Jayapura (ANTARA) - Arkeolog Hari Suroto mengaku prihatin penggunaan atau pemakaian koteka oleh warga di lembah Baliem atau Wamena, Ibu Kota Kabupaten Jayawijaya, Provinsi Papua, kian berkurang.
"Iya, hanya generasi tua dari Suku Dani saja yang mengenakan koteka. Itupun hanya di kampung-kampung yang jauh dari kota. Generasi muda Suku Dani sudah tidak atau jarang mengenakan koteka lagi," kata Hari Suroto yang juga dari Balai Arkeologi Papua ketika dihubungi dari Kota Jayapura, Sabtu.
Koteka adalah pakaian tradisional Suku Dani di Lembah Baliem, yang mencakup beberapa kabupaten di Provinsi Papua. Koteka ini berasal dari sejenis buah labu atau nama latinnya Melongena L. Koteka digunakan untuk menutup aurat seorang pria.
Buah labu ini oleh Suku Dani di Kampung Parema, Distrik Wesaput, Kabupaten Jayawijaya, ditanam di pekarangan rumah mereka.
Cara menanam labu ini hampir sama dengan tanaman pare, yaitu dengan dibuatkan tempat untuk merambat, sehingga buah labu bergelantungan menggantung ke bawah.
Buah koteka yang sudah tua dijadikan koteka dengan cara dijemur diatas perapian atau dibawah sinar matahari. Namun, selain dibuat koteka, oleh Suku Dani di Kampung Parema, buah labu muda dijadikan obat tradisional untuk penyakit tipes.
"Caranya yaitu dengan merebusnya, labu rebus ini dikonsumsi setiap hari hingga penyakit tipes sembuh. Biasanya anak kecil hingga orang tua yang sakit tipes akan mengonsumsi labu rebus ini," katanya.
Selain itu, Suku Dani di Kampung Parema juga menanam buah merah, sejenis pandan yang berbuah merah. Buah merah ini dikonsumsi sehari-hari, dimakan bersama keladi rebus.

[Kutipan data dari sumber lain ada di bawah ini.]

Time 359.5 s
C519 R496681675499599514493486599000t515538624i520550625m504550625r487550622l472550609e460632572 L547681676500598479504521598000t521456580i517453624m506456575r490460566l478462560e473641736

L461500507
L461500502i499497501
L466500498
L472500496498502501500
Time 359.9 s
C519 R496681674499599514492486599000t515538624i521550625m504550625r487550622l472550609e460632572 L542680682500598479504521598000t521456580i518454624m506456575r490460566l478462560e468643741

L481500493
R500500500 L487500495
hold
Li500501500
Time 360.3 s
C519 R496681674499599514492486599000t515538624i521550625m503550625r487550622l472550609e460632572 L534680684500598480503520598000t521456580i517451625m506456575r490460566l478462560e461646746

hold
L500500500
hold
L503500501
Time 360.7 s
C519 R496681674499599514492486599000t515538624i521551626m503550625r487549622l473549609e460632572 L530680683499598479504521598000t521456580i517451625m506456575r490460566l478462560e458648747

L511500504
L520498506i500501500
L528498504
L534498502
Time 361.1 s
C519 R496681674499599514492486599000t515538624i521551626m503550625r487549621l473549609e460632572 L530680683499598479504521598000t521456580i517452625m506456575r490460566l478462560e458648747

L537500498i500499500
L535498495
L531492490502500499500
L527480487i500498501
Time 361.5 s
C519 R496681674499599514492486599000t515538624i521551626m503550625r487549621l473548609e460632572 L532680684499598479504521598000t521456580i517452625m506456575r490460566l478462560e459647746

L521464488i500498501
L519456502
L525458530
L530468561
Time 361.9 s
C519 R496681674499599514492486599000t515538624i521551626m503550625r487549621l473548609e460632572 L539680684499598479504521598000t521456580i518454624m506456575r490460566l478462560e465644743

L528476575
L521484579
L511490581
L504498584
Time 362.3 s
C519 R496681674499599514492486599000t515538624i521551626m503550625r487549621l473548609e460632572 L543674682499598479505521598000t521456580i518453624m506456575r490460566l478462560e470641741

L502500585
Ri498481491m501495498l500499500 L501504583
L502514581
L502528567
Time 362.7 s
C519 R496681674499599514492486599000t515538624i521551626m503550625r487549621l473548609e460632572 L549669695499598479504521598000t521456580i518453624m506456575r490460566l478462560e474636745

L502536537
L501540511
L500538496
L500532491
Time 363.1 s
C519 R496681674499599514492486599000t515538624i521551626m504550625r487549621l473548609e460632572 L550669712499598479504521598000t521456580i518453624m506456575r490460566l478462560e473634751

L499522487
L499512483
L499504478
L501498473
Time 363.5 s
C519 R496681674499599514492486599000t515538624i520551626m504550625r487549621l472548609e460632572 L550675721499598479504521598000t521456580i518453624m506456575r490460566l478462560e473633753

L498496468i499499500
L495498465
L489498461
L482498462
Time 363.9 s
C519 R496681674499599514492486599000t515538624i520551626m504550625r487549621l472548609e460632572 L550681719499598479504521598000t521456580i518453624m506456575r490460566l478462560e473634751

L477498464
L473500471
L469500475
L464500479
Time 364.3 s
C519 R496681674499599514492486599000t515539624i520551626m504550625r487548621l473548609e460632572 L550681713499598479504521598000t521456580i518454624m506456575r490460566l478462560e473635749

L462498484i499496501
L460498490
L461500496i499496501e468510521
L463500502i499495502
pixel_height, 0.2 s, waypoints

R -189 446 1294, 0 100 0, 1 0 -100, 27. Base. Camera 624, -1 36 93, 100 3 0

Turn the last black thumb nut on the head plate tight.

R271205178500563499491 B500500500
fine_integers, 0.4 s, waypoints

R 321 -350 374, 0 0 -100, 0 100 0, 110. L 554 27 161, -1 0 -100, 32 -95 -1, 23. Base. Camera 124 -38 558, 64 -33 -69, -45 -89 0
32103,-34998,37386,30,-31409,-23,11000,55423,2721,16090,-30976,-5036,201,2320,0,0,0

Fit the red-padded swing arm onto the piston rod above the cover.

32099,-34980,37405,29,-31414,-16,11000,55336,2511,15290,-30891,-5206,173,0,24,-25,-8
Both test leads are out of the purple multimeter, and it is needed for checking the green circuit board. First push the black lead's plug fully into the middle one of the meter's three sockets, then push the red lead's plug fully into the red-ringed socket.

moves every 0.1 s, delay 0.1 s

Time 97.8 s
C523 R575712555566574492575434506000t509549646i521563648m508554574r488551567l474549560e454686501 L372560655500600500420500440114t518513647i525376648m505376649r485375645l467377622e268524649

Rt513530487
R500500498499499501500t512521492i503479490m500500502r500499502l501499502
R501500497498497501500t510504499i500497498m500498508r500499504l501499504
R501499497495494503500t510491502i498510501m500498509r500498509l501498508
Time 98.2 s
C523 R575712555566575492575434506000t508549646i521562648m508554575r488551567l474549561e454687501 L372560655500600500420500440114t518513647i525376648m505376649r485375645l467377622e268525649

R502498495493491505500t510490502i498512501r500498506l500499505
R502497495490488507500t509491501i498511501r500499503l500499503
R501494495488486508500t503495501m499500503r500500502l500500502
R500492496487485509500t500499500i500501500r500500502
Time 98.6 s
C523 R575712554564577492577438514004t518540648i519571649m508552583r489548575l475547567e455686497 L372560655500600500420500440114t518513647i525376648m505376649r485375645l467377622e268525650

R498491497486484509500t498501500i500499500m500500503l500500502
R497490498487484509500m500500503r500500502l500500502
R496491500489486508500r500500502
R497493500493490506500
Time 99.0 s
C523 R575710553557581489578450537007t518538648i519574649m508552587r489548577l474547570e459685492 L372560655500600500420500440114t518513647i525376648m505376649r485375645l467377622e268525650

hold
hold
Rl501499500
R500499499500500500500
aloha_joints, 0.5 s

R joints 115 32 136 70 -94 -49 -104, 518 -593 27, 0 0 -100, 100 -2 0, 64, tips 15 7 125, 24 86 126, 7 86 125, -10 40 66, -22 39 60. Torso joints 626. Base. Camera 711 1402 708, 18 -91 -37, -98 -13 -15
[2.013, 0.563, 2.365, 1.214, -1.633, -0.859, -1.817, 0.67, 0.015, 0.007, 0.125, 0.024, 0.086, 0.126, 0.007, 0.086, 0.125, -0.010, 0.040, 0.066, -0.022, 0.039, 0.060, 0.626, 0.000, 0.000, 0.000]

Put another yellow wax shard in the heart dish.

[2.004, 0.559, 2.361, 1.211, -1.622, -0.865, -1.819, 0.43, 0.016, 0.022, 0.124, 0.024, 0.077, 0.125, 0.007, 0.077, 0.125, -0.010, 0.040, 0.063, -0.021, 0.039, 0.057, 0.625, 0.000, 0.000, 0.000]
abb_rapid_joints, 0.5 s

"Buah merah juga dipercaya mampu menyembuhkan penyakit. Untuk itu perlu penelitian ilmiah tentang manfaat buah labu koteka dalam pengobatan medis," katanya.
Sementara terkait koteka, kata dia, dalam kajian etnoarkeologi. Tradisi berkoteka dapat dijadikan sebagai obyek studi komparatif tentang pakaian pada masa prasejarah di pegunungan Papua.
"Sehingga pengguunaan koteka dan pohon labu perlu dilestarikan. Untuk itu koteka perlu diusulkan sebagai warisan dunia UNESCO," katanya.
Kini, lanjut almnus Universitas Udayana Bali itu, koteka kebanyakan ditemui hanya dipakai dalam acara Festival Budaya Lembah Baliem saja yang dipusatkan di Kampung Walesi, Kabupaten Jayawijaya. Tetapi ada juga penggunaanya bisa ditemui di kampung-kampung terjauh.
"Dan salah satu cara mempertahankannya adalah dengan mengenakannya setiap hari atau dalam acara adat atau jika ada siswa atau mahasiswa masuk ruang kelas bisa berkoteka. Sebagai dosen saya memperbolehkannya, bagi saya koteka itu sama halnya dengan batik," katanya.